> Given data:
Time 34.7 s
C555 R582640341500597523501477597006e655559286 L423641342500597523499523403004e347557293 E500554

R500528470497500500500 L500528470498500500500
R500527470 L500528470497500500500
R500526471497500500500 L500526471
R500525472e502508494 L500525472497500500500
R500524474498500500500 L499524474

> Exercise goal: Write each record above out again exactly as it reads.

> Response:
Time 34.7 s
C555 R582640341500597523501477597006e655559286 L423641342500597523499523403004e347557293 E500554

R500528470497500500500 L500528470498500500500
R500527470 L500528470497500500500
R500526471497500500500 L500526471
R500525472e502508494 L500525472497500500500
R500524474498500500500 L499524474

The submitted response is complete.